File rewrites - Literally rewrite the file without the deleted rows

Most systems go with tombstones because they're cheaper. But we went with file rewrites. Let me explain why.

Why We Chose File Rewrites

The decision came down to our core philosophy with Arc: optimize for the common case.

Think about what actually happens in a time-series database. You're writing millions of rows per second—metrics from servers, logs from applications, traces from distributed systems. Those writes never stop. Your dashboards are constantly querying this data, alerts are checking thresholds every few seconds, analytics jobs are crunching numbers. This is the heartbeat of your observability stack.

And then there are deletes. Maybe you run retention policies once a day to drop old data. Maybe you get a GDPR request once a week. Maybe you need to clean up some bad test data. Point is: deletes are rare.

The tombstone approach optimizes for those rare deletes. Mark a row as deleted, done. Fast. But now every single write needs to generate and track row IDs or hashes. Every single query has to filter out those tombstones. That's overhead on operations that happen constantly—the stuff that actually matters for your system's performance.

With file rewrites, we flipped it. Deletes are expensive because we're literally reading Parquet files, filtering them through DuckDB, and writing new ones. But writes? Zero overhead. No hashing, no tombstone tracking, just pure write performance. Queries? Zero overhead.
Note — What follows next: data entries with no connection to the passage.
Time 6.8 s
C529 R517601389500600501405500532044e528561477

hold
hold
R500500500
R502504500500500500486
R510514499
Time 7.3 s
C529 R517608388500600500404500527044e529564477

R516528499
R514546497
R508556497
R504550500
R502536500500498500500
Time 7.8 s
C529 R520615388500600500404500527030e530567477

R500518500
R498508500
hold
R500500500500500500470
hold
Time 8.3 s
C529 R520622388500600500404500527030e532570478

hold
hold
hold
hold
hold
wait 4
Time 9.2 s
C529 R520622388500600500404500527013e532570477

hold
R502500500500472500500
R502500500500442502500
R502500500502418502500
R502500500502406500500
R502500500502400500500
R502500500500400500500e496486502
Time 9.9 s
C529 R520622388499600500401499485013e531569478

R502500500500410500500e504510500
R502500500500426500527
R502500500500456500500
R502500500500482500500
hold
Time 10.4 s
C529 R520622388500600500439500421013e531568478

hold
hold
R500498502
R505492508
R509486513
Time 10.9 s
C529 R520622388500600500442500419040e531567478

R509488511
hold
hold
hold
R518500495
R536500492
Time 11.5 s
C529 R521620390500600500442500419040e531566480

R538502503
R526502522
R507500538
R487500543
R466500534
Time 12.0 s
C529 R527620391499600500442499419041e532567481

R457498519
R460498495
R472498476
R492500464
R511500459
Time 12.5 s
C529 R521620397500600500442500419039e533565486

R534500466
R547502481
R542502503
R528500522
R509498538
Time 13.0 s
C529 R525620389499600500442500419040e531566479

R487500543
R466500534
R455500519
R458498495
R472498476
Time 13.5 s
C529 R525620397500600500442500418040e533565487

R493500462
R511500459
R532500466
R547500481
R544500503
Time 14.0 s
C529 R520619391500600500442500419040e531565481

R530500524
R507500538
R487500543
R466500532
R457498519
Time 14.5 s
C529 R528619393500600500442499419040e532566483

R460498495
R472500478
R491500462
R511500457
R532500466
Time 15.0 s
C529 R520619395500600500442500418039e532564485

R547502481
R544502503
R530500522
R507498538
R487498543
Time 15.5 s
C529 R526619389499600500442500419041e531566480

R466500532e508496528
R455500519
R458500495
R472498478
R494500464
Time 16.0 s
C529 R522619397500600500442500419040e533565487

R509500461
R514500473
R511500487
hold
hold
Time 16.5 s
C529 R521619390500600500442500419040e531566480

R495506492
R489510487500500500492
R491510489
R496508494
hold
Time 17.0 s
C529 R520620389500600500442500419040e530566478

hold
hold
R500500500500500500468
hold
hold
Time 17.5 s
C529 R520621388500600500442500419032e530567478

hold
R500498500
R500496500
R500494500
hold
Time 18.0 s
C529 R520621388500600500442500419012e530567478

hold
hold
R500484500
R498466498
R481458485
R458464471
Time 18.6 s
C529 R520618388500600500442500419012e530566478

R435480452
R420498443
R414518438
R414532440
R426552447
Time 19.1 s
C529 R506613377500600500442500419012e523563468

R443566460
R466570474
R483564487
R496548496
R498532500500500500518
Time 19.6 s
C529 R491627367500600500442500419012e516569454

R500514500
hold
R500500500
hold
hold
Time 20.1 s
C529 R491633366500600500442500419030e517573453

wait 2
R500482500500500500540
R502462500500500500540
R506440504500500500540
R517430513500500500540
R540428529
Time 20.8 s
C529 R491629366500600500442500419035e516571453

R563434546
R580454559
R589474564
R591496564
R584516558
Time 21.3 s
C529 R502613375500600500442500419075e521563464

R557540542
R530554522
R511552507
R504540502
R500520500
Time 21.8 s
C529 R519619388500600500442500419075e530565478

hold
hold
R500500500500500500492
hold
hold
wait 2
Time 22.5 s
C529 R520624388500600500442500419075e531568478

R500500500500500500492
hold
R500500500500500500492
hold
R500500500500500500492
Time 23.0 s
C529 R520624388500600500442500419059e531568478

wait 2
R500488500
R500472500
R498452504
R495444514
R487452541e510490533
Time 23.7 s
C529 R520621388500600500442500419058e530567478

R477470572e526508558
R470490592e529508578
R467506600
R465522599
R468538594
The deleted data is physically gone, no filtering needed. Your queries run on clean data, every time.

And here's the thing about making deletes expensive: they're almost always background jobs anyway. Your retention policy runs at 3 AM when nobody's looking. Your GDPR compliance script doesn't need to finish in milliseconds.

We're optimizing for what matters: blazing fast writes and queries. Deletes can afford to be a bit slower.

How It Actually Works

When you hit Arc's DELETE endpoint, here's what happens:

┌─────────────────────────────────────────────────────────────┐
│                    DELETE Flow in Arc                       │
├─────────────────────────────────────────────────────────────┤
│                                                             │
│  1. Find Affected Files                                    │
│     ┌──────────────┐                                       │
│     │ Parquet File │  ← Scan partitions                    │
│     │ 100,000 rows │                                       │
│     └──────────────┘                                       │
│            ↓                                               │
│  2. Filter & Rewrite                                       │
│     ┌──────────────┐                                       │
│     │   DuckDB     │  ← Apply WHERE clause                 │
│     │   Filter     │                                       │
│     └──────────────┘                                       │
│            ↓                                               │
│     ┌──────────────┐                                       │
│     │ New Parquet  │  ← Write filtered data                │
│     │  95,000 rows │                                       │
│     └──────────────┘                                       │
│            ↓                                               │
│  3. Atomic Swap                                            │
│     ┌──────────────┐                                       │
│     │   Replace    │  ← Old file deleted                   │
│     │  old → new   │     5,000 rows gone forever           │
│     └──────────────┘                                       │
│                                                             │
└─────────────────────────────────────────────────────────────┘

curl -X POST http://localhost:8000/api/v1/delete \
  -H "Content-Type: application/json" \
  -H "Authorization: Bearer YOUR_API_TOKEN" \
  -d '{
    "database": "production",
    "measurement": "logs",
    "where": "time < '\''2025-01-01'\'' AND severity = '\''DEBUG'\''",
    "dry_run": false,
    "confirm": true
  }'

Step 1: Find Affected Files

Arc scans through your Parquet files looking for ones that contain rows matching your WHERE clause. Currently, this means checking every file in the measurement (we'll come back to this in a minute).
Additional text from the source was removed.